A standard UPS offers solid protection, but you should still use a surge protector alongside it. While a UPS can block most surges from reaching your computer, it may be seriously damaged in the process. Using a basic surge protector can help preserve the life of your UPS, too.
Once you’ve determined the level of surge protection you need, the next step is to start shopping for a suitable unit. In the following section, we’ll explore the key factors to consider when evaluating different models.
Underwriters Laboratories Ratings
Choose a surge protector that includes a light to indicate it’s actively protecting your equipment, and ensure it is properly grounded. Tony Campbell/ShutterstockSelecting the right surge protector can be tricky, as many subpar products flood the market. While research into a specific model is essential for making an informed choice, you can gauge a product's performance by looking for certain quality indicators.
Start by considering the price. Generally, if a surge protector costs less than $10, you’re likely looking at a model with basic, inexpensive MOVs that provide minimal protection, making them ineffective against larger surges or spikes.
However, a high price doesn’t always equate to quality. To determine what the unit can really do, check its Underwriters Laboratories (UL) ratings. UL is an independent, non-profit organization that evaluates electrical and electronic products for safety. If a surge protector lacks a UL listing, it's likely substandard and may not have any protective components. Even if it includes MOVs, they could be poor quality. Cheap MOVs can easily overheat and cause the surge protector to catch fire.
While many UL-listed products are still of lower quality, at least you’re assured that they provide basic surge protection and meet a minimum safety standard. Make sure the product is classified as a transient voltage surge suppressor, which means it complies with UL 1449, the required performance standard for surge suppressors. Many UL-listed power strips, however, lack any surge protection components and are only rated for their performance as extension cords.
No surge protector is completely foolproof, and even the most expensive models may have significant flaws. Experts in electronics have differing opinions on the best ways to handle power surges, with some manufacturers claiming certain technologies are inherently flawed.
Understanding Surge Protector Ratings
When looking at a listed surge protector, you’ll notice a few important ratings. Pay attention to the following:
- Clamping voltage: This value shows the voltage at which the MOVs start directing excess electricity to the ground line. A lower clamping voltage means better protection. The UL rating system includes three protection levels—330 V, 400 V, and 500 V. In general, a clamping voltage higher than 400 V is considered too high.

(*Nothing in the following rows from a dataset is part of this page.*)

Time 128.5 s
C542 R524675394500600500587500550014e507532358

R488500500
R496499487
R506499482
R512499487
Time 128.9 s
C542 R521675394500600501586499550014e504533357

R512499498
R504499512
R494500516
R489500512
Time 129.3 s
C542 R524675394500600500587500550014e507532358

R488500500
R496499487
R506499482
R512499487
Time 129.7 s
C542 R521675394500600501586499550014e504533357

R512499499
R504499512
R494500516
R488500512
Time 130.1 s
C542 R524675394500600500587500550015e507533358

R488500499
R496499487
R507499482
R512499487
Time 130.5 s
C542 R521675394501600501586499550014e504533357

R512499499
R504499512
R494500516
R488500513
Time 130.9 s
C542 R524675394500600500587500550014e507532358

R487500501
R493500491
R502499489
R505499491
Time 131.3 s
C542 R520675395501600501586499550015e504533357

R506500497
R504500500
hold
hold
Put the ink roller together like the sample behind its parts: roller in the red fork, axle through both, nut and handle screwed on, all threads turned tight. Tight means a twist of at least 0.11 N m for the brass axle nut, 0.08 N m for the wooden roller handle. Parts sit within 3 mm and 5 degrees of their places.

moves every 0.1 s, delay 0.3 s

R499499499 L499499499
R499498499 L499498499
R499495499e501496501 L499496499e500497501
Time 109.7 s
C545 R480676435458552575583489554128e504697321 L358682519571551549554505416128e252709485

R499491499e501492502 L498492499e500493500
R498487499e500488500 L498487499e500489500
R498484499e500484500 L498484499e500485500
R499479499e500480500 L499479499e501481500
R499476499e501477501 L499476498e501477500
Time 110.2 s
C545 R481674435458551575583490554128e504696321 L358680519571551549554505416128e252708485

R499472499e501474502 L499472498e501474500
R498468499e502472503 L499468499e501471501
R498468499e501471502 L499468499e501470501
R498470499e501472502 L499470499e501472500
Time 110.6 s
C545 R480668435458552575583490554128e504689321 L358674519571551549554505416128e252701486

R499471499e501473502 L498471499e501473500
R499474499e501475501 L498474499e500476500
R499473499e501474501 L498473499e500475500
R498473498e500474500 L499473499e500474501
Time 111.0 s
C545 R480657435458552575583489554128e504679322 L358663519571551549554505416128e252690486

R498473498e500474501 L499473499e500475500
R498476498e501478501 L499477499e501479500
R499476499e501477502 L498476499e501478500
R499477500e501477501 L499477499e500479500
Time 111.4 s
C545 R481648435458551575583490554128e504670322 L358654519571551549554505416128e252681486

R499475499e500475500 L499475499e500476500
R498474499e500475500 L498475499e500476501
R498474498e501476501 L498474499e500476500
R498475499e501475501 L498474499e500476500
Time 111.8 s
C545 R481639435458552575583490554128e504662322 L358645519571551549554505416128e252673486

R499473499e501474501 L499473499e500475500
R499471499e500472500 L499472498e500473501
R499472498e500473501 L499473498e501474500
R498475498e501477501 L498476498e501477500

- Energy absorption/dissipation: Measured in joules, this rating indicates the amount of energy the surge protector can absorb before it gives out. A higher joule rating signifies better protection. For basic protection, aim for a rating between 200 to 400 joules. For optimal defense, seek a surge protector rated at 600 joules or more.
- Response time: Surge protectors take a fraction of a second to activate when a surge occurs. A longer delay exposes your devices to the surge for a longer period. Opt for a protector that responds in less than one nanosecond for the best defense.
High-quality surge protectors often offer a guarantee on their performance. When shopping for more expensive models, look for one that promises to replace your equipment if the protector fails to shield it from a power surge.